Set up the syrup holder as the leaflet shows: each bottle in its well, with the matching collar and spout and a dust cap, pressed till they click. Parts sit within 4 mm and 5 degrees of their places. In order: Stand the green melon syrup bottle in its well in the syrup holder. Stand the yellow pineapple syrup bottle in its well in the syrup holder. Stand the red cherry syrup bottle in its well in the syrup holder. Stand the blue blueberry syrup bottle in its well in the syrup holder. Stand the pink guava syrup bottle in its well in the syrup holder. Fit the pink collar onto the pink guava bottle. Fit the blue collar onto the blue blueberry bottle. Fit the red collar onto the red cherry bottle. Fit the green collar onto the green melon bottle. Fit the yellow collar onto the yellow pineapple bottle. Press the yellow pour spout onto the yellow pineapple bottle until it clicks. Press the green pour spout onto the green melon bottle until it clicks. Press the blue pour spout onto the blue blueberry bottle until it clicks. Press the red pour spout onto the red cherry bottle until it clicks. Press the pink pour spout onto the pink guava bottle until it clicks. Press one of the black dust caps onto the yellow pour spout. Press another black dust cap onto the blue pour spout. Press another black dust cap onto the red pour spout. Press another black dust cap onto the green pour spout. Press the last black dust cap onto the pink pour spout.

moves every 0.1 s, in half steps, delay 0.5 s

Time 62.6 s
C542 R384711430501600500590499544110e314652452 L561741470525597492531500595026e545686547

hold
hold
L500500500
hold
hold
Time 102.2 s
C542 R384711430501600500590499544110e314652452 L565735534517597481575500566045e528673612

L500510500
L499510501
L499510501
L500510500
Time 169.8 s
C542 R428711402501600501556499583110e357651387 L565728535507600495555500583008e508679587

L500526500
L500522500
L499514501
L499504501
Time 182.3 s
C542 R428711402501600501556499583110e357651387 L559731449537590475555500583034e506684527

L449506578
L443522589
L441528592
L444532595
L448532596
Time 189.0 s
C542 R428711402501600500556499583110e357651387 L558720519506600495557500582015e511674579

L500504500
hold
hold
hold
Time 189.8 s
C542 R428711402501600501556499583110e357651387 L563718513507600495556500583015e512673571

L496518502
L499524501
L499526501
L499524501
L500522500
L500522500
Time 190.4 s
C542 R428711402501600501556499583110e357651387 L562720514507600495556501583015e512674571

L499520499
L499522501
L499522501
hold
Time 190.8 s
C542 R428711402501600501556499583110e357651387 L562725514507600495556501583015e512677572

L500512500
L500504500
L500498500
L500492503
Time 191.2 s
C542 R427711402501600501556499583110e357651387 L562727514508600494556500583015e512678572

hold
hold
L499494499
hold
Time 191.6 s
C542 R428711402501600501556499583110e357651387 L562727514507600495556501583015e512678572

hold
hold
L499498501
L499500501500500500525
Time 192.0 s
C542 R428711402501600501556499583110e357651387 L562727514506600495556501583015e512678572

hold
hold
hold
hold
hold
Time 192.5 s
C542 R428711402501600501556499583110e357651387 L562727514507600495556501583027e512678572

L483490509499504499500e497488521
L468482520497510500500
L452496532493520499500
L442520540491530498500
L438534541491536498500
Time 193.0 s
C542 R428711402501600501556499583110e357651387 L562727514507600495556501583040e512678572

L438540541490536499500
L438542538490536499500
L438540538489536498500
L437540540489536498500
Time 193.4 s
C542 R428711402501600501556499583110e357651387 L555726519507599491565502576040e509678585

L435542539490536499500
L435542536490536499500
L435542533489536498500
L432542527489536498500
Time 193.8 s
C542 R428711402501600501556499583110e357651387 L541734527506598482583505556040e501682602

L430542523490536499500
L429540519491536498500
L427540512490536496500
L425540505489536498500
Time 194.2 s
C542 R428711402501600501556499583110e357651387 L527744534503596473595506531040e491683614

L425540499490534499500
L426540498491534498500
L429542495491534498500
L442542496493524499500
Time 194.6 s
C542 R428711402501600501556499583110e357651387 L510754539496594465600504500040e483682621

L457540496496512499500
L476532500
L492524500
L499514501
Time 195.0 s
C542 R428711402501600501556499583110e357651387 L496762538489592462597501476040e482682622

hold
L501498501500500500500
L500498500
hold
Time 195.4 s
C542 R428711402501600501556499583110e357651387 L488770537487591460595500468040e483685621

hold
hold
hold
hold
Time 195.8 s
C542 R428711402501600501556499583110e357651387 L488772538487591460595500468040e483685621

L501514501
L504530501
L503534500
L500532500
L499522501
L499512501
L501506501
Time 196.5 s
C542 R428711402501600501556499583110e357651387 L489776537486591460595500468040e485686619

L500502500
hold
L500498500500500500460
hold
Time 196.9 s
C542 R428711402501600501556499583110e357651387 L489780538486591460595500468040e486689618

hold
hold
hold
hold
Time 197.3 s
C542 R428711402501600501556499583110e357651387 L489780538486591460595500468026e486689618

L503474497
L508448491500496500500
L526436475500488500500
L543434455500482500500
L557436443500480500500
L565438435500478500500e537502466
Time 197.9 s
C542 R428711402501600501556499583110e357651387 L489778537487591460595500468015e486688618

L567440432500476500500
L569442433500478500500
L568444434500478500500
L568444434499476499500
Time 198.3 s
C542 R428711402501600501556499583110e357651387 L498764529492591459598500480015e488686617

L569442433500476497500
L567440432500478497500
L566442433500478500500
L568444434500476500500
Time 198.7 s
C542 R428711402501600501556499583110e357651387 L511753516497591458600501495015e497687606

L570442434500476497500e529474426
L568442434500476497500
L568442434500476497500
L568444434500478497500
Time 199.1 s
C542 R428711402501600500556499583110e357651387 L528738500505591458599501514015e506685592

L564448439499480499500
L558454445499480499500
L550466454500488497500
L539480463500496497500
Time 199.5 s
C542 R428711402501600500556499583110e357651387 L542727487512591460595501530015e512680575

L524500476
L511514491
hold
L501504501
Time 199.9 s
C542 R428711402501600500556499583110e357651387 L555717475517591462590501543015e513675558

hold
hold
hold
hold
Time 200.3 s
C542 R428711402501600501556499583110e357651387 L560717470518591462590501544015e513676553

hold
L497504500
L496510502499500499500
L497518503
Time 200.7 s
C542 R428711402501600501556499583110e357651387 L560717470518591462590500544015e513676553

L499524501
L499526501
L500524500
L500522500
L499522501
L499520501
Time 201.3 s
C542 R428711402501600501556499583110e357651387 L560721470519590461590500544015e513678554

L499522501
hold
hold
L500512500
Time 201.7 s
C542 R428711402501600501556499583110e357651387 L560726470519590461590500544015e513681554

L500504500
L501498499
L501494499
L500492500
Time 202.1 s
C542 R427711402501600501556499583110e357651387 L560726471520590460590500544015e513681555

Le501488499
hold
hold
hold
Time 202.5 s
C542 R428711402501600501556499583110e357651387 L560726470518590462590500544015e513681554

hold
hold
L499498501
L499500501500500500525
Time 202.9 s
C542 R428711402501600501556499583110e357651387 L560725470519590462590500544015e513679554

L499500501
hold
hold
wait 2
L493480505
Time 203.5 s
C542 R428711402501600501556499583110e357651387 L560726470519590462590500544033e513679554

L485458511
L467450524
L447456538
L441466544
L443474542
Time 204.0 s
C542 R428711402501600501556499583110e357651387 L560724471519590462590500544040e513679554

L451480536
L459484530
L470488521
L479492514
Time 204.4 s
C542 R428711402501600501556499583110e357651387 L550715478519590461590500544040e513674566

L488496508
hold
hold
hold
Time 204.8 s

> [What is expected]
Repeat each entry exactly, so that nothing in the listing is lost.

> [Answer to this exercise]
Set up the syrup holder as the leaflet shows: each bottle in its well, with the matching collar and spout and a dust cap, pressed till they click. Parts sit within 4 mm and 5 degrees of their places. In order: Stand the green melon syrup bottle in its well in the syrup holder. Stand the yellow pineapple syrup bottle in its well in the syrup holder. Stand the red cherry syrup bottle in its well in the syrup holder. Stand the blue blueberry syrup bottle in its well in the syrup holder. Stand the pink guava syrup bottle in its well in the syrup holder. Fit the pink collar onto the pink guava bottle. Fit the blue collar onto the blue blueberry bottle. Fit the red collar onto the red cherry bottle. Fit the green collar onto the green melon bottle. Fit the yellow collar onto the yellow pineapple bottle. Press the yellow pour spout onto the yellow pineapple bottle until it clicks. Press the green pour spout onto the green melon bottle until it clicks. Press the blue pour spout onto the blue blueberry bottle until it clicks. Press the red pour spout onto the red cherry bottle until it clicks. Press the pink pour spout onto the pink guava bottle until it clicks. Press one of the black dust caps onto the yellow pour spout. Press another black dust cap onto the blue pour spout. Press another black dust cap onto the red pour spout. Press another black dust cap onto the green pour spout. Press the last black dust cap onto the pink pour spout.

moves every 0.1 s, in half steps, delay 0.5 s

Time 62.6 s
C542 R384711430501600500590499544110e314652452 L561741470525597492531500595026e545686547

hold
hold
L500500500
hold
hold
Time 102.2 s
C542 R384711430501600500590499544110e314652452 L565735534517597481575500566045e528673612

L500510500
L499510501
L499510501
L500510500
Time 169.8 s
C542 R428711402501600501556499583110e357651387 L565728535507600495555500583008e508679587

L500526500
L500522500
L499514501
L499504501
Time 182.3 s
C542 R428711402501600501556499583110e357651387 L559731449537590475555500583034e506684527

L449506578
L443522589
L441528592
L444532595
L448532596
Time 189.0 s
C542 R428711402501600500556499583110e357651387 L558720519506600495557500582015e511674579

L500504500
hold
hold
hold
Time 189.8 s
C542 R428711402501600501556499583110e357651387 L563718513507600495556500583015e512673571

L496518502
L499524501
L499526501
L499524501
L500522500
L500522500
Time 190.4 s
C542 R428711402501600501556499583110e357651387 L562720514507600495556501583015e512674571

L499520499
L499522501
L499522501
hold
Time 190.8 s
C542 R428711402501600501556499583110e357651387 L562725514507600495556501583015e512677572

L500512500
L500504500
L500498500
L500492503
Time 191.2 s
C542 R427711402501600501556499583110e357651387 L562727514508600494556500583015e512678572

hold
hold
L499494499
hold
Time 191.6 s
C542 R428711402501600501556499583110e357651387 L562727514507600495556501583015e512678572

hold
hold
L499498501
L499500501500500500525
Time 192.0 s
C542 R428711402501600501556499583110e357651387 L562727514506600495556501583015e512678572

hold
hold
hold
hold
hold
Time 192.5 s
C542 R428711402501600501556499583110e357651387 L562727514507600495556501583027e512678572

L483490509499504499500e497488521
L468482520497510500500
L452496532493520499500
L442520540491530498500
L438534541491536498500
Time 193.0 s
C542 R428711402501600501556499583110e357651387 L562727514507600495556501583040e512678572

L438540541490536499500
L438542538490536499500
L438540538489536498500
L437540540489536498500
Time 193.4 s
C542 R428711402501600501556499583110e357651387 L555726519507599491565502576040e509678585

L435542539490536499500
L435542536490536499500
L435542533489536498500
L432542527489536498500
Time 193.8 s
C542 R428711402501600501556499583110e357651387 L541734527506598482583505556040e501682602

L430542523490536499500
L429540519491536498500
L427540512490536496500
L425540505489536498500
Time 194.2 s
C542 R428711402501600501556499583110e357651387 L527744534503596473595506531040e491683614

L425540499490534499500
L426540498491534498500
L429542495491534498500
L442542496493524499500
Time 194.6 s
C542 R428711402501600501556499583110e357651387 L510754539496594465600504500040e483682621

L457540496496512499500
L476532500
L492524500
L499514501
Time 195.0 s
C542 R428711402501600501556499583110e357651387 L496762538489592462597501476040e482682622

hold
L501498501500500500500
L500498500
hold
Time 195.4 s
C542 R428711402501600501556499583110e357651387 L488770537487591460595500468040e483685621

hold
hold
hold
hold
Time 195.8 s
C542 R428711402501600501556499583110e357651387 L488772538487591460595500468040e483685621

L501514501
L504530501
L503534500
L500532500
L499522501
L499512501
L501506501
Time 196.5 s
C542 R428711402501600501556499583110e357651387 L489776537486591460595500468040e485686619

L500502500
hold
L500498500500500500460
hold
Time 196.9 s
C542 R428711402501600501556499583110e357651387 L489780538486591460595500468040e486689618

hold
hold
hold
hold
Time 197.3 s
C542 R428711402501600501556499583110e357651387 L489780538486591460595500468026e486689618

L503474497
L508448491500496500500
L526436475500488500500
L543434455500482500500
L557436443500480500500
L565438435500478500500e537502466
Time 197.9 s
C542 R428711402501600501556499583110e357651387 L489778537487591460595500468015e486688618

L567440432500476500500
L569442433500478500500
L568444434500478500500
L568444434499476499500
Time 198.3 s
C542 R428711402501600501556499583110e357651387 L498764529492591459598500480015e488686617

L569442433500476497500
L567440432500478497500
L566442433500478500500
L568444434500476500500
Time 198.7 s
C542 R428711402501600501556499583110e357651387 L511753516497591458600501495015e497687606

L570442434500476497500e529474426
L568442434500476497500
L568442434500476497500
L568444434500478497500
Time 199.1 s
C542 R428711402501600500556499583110e357651387 L528738500505591458599501514015e506685592

L564448439499480499500
L558454445499480499500
L550466454500488497500
L539480463500496497500
Time 199.5 s
C542 R428711402501600500556499583110e357651387 L542727487512591460595501530015e512680575

L524500476
L511514491
hold
L501504501
Time 199.9 s
C542 R428711402501600500556499583110e357651387 L555717475517591462590501543015e513675558

hold
hold
hold
hold
Time 200.3 s
C542 R428711402501600501556499583110e357651387 L560717470518591462590501544015e513676553

hold
L497504500
L496510502499500499500
L497518503
Time 200.7 s
C542 R428711402501600501556499583110e357651387 L560717470518591462590500544015e513676553

L499524501
L499526501
L500524500
L500522500
L499522501
L499520501
Time 201.3 s
C542 R428711402501600501556499583110e357651387 L560721470519590461590500544015e513678554

L499522501
hold
hold
L500512500
Time 201.7 s
C542 R428711402501600501556499583110e357651387 L560726470519590461590500544015e513681554

L500504500
L501498499
L501494499
L500492500
Time 202.1 s
C542 R427711402501600501556499583110e357651387 L560726471520590460590500544015e513681555

Le501488499
hold
hold
hold
Time 202.5 s
C542 R428711402501600501556499583110e357651387 L560726470518590462590500544015e513681554

hold
hold
L499498501
L499500501500500500525
Time 202.9 s
C542 R428711402501600501556499583110e357651387 L560725470519590462590500544015e513679554

L499500501
hold
hold
wait 2
L493480505
Time 203.5 s
C542 R428711402501600501556499583110e357651387 L560726470519590462590500544033e513679554

L485458511
L467450524
L447456538
L441466544
L443474542
Time 204.0 s
C542 R428711402501600501556499583110e357651387 L560724471519590462590500544040e513679554

L451480536
L459484530
L470488521
L479492514
Time 204.4 s
C542 R428711402501600501556499583110e357651387 L550715478519590461590500544040e513674566

L488496508
hold
hold
hold
Time 204.8 s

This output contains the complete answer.